Editorial: Keeping up with tidal energy

Along the Columbia River Gorge in the southern part of Washington and along the ridges of Ellensburg in Central Washington one can witness the growth of the wind power industry as dozens of huge turbines are being erected to provide renewable energy and meet government mandates.

What is happening is remarkable, but not quite so interesting as what is occurring just off the shores of Whidbey Island in Admiralty Inlet. The body of water traversed by the ferry Chetzemoka is seen as a prime site for tidal energy, and Snohomish County PUD is well on it was to installing its first turbine, perhaps in 2013. The U.S. Navy is undertaking it own study of tidal power and could also end up with a working model in this area.

A website called Puget Sound Tidal Energy states that in Great Britain plans for full scale development of tidal turbines are in the permitting process, and describes the proposals as “creating underwater wind farms with rotors ranging from 5 to 20 meters in diameter.”

The website appears informational rather than oppositional, but it does point out some concerns. How would turbines in Admiralty Inlet affect the recovery effort of Puget Sound chinook salmon, Hood Canal chum salmon and Southern Resident orca whales, and what about their impact on bottom fish? The possibility is even raised that the turbines could affect sediment deposition by slowing the currents through the projected areas.

Tidal energy appears on the face of it to be great thing, since the turbine blades are invisible to the public and the energy will be available as long as the tides come and go. But the questions already raised are good ones and must be answered before anything like full scale development in Admiralty Inlet is allowed.

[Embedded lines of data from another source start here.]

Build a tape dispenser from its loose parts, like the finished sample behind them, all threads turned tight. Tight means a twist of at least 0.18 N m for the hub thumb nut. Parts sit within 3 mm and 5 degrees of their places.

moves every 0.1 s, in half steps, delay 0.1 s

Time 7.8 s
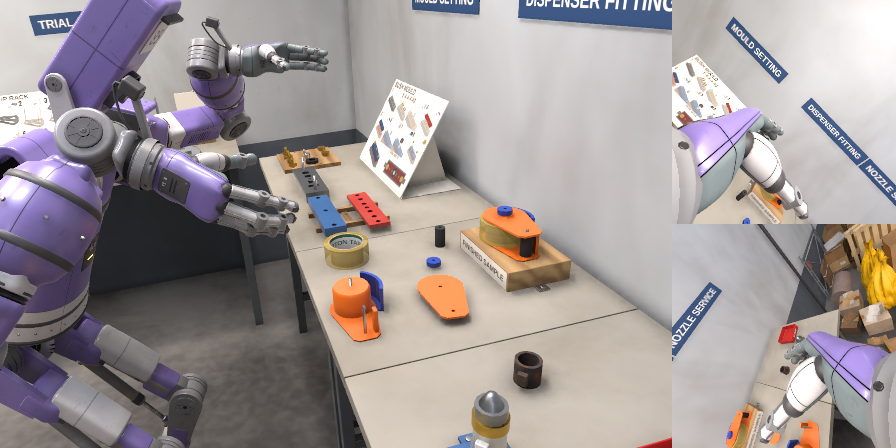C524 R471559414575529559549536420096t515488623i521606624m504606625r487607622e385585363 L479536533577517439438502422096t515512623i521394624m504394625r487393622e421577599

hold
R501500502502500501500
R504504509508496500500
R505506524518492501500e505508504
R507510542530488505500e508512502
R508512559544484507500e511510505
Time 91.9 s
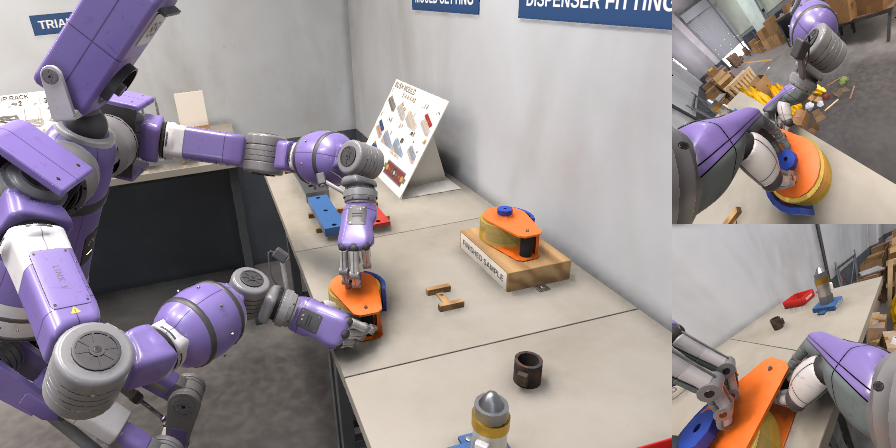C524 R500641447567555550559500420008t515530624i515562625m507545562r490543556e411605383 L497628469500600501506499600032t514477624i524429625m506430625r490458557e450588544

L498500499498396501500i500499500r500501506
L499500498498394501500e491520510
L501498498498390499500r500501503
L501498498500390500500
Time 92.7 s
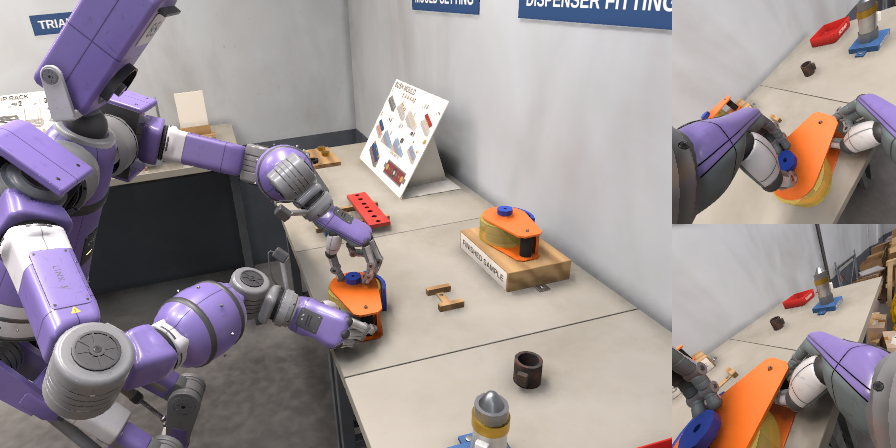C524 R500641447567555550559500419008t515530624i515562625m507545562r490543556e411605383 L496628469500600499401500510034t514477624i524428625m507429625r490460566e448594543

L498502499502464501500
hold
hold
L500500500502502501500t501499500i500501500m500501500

Fortunately, some of these questions will be addressed and much more information about underwater power provided next Wednesday, Feb. 16, at 7 p.m. at the Unitarian Universalist Meeting House off Highway 525 just north of Freeland. Dr. Brian Polagye, a recognized expert in the field, will talk about the state of the tidal power industry and how it might change how we all live on Whidbey Island. Islanders have to stay ahead of this subject and this is a good way to start. Call 360-331-2163 if you need help finding the meeting place.